Analysis of Covariance

The ASTA team

Example

We will study the dataset in Agresti Table 13.1 available as Income.txt on the course website. We read in data in RStudio

import pandas as pd

Income = pd.read_csv("https://asta.math.aau.dk/datasets?file=Income.txt", sep='\t')

We have a sample with measurements of 3 variables:
- y=income: Quantitative variable, which is yearly income. This will be our response.
- x=education: Quantitative predictor, which is the number of years of education.
- z=race: Explanatory factor with levels b(black), h(hispanic) and w(white).
We always start with some graphics:

import seaborn as sns

p = sns.lmplot(x='educ', y='inc', hue='race', data=Income, ci=None)

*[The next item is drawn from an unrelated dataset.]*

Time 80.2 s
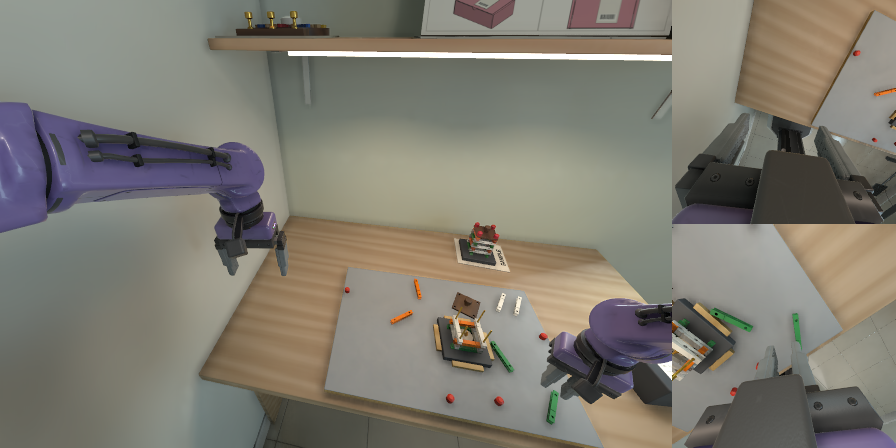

An unclear picture, but a tendency to increasing income with increasing education.
The trend lines for the three races are different. But is the difference significant? Or can the difference be explained by sampling variation?
Such a regression with both qualitative and quantitative predictors is called an analysis of covariance (ANCOVA). When the model only contains qualitative predictors, the problem is known as analysis of variance (ANOVA) which is the topic of the next lecture.

Dummy coding

First, we will look at the model without interaction, i.e. the effect of education is the same for all races, which corresponds to parallel lines.
We also have to introduce dummy coding of the factor \(z\):
- \(z_1=1\) if race=b and zero otherwise
- \(z_2=1\) if race=h and zero otherwise
This determines the regression model: \[E(y|x,z) = \alpha + \beta x + \beta_1 z_1 + \beta_2 z_2\] which corresponds to parallel regressions lines for each race.
w: (\(z_1=0,z_2=0\)) \(E(y|x) = \alpha + \beta x\)
b: (\(z_1=1,z_2=0\)) \(E(y|x) = \alpha + \beta_1 + \beta x\).
h: (\(z_1=0,z_2=1\)) \(E(y|x) = \alpha + \beta_2 + \beta x\).
\(\beta_1\) is the difference in Intercept between black and white.
\(\beta_2\) is the difference in Intercept between Hispanic and white.

Example

We want to tell the software that we want race to be a factor (grouping variable) and we want w as reference level for race (default is lexicographical ordering, i.e. (b, h, w) and b would then be the reference):

Income['race'] = Income['race'].astype('category').cat.reorder_categories(
    ['w', 'b', 'h'], 
    ordered = True
)

Then we use + in the model formula to only have additive effects of educ and race, i.e. a model without interaction:

import statsmodels.formula.api as smf

model1 = smf.ols('inc ~ educ + race', data=Income).fit()
model1.summary(slim = True)

OLS Regression Results
Dep. Variable:	inc	R-squared:	0.462
Model:	OLS	Adj. R-squared:	0.441
No. Observations:	80	F-statistic:	21.75
Covariance Type:	nonrobust	Prob (F-statistic):	2.85e-10

	coef	std err	t	P>\|t\|	[0.025	0.975]
Intercept	-15.6635	8.412	-1.862	0.066	-32.418	1.091
race[T.b]	-10.8744	4.473	-2.431	0.017	-19.783	-1.966
race[T.h]	-4.9338	4.763	-1.036	0.304	-14.421	4.553
educ	4.4317	0.619	7.158	0.000	3.199	5.665

Notes:
[1] Standard Errors assume that the covariance matrix of the errors is correctly specified.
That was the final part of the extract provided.